The database holding various spatial gene expression data was proposed early in the prequel era (1990s), when enhancer and gene trap data was proliferating and major WMISH atlas projects were in progress. In contrast, in the current era, databases only emerged after datasets from various techniques have already proliferated. One of such databases is SpatialDB (Fan, Chen, and Chen 2020), published in late 2019, which holds gene count matrices from ST, LCM, Tomo-seq, and etc. and spatially variable genes identified with SpatialDE (Svensson, Teichmann, and Stegle 2018) and trendsceek (Edsgärd, Johnsson, and Sandberg 2018). In addition, the SpatialDB website provides interactive visualization of gene expression in space. Data can be queried by gene symbols, species, and data collection techniques. Unfortunately, it seems that SpatialDB has not been updated since 2020.
Another database is the Brain Research through Advancing Innovative Neurotechnologies (BRAIN) Initiative - Cell Census Network (BICCN) (Callaway et al. 2021). This is an international collaboration providing and generating multi-modal data for the mouse, human, and non-human primate brain, collected with scRNA-seq, ATAC-seq, neuron projection tracing, MRI, IHC, MERFISH (M. Zhang et al. 2020), osmFISH, seqFISH, and etc. The database website is hosted by the Allen Institute, and thus may be considered a continuation of the ABA. Data can be queried by species, technique, modality, and the lab that generated the data, but not by gene symbols. Also, to recap, the HCA has human Visium and HybISS data, though spatial transcriptomics does not seem to be its focus.

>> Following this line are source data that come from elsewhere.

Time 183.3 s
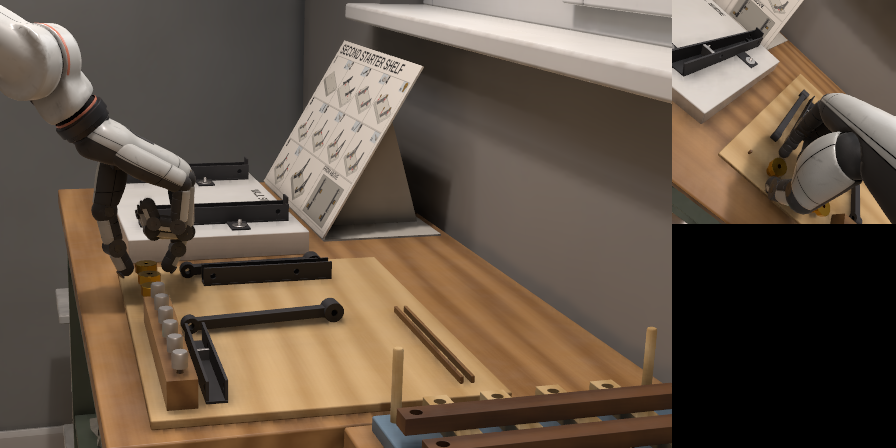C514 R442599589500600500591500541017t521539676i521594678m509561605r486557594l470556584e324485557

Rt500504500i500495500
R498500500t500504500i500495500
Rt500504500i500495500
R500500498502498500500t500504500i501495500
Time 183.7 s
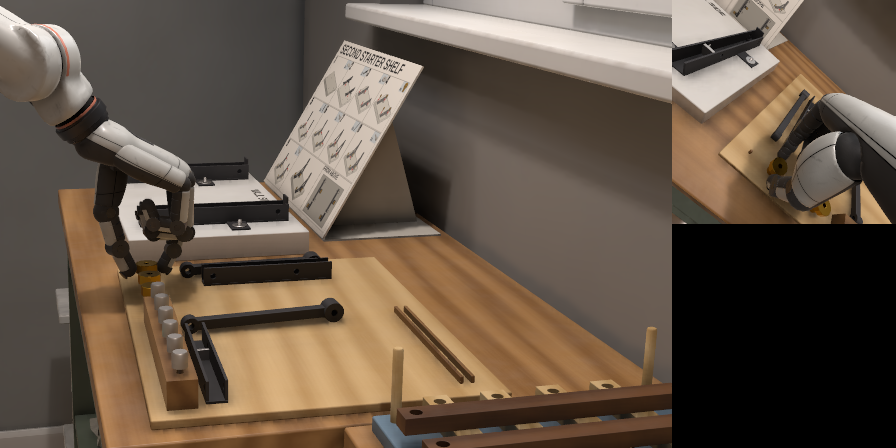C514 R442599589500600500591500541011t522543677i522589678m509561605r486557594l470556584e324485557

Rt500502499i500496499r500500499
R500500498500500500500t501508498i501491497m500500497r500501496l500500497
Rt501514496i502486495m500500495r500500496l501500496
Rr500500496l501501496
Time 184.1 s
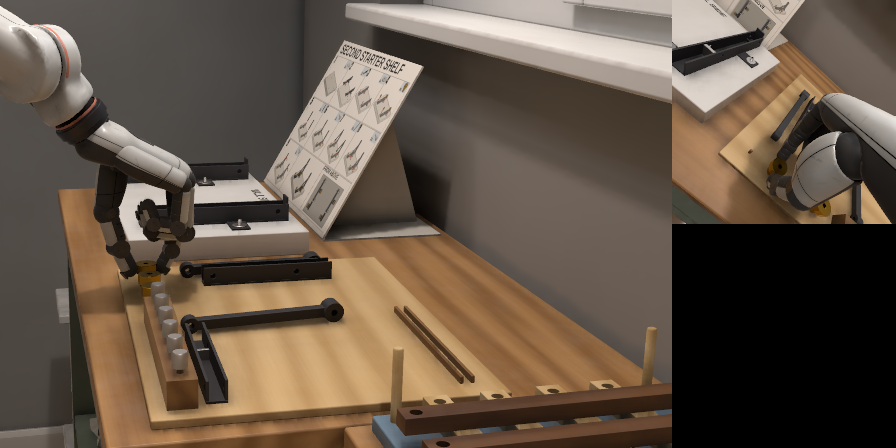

While current era mouse brain atlases still reference the prequel ABA ontologies (Ortiz et al. 2020; W.-T. Chen et al. 2020; Vickovic et al. 2020; Lohoff et al. 2021), data cannot be queried by ontology in the current era databases, nor by a reference gene expression pattern as in the prequel database FlyExpress (Kumar et al. 2017). With more quantitative and comprehensive data, the traditional ontology may need to be revised. Unlike prequel databases such as ABA, EMAGE, and FlyExpress, to the best of our knowledge, current era spatial data has not been systematically registered to a 3D model for integrative analysis across datasets and for visualization.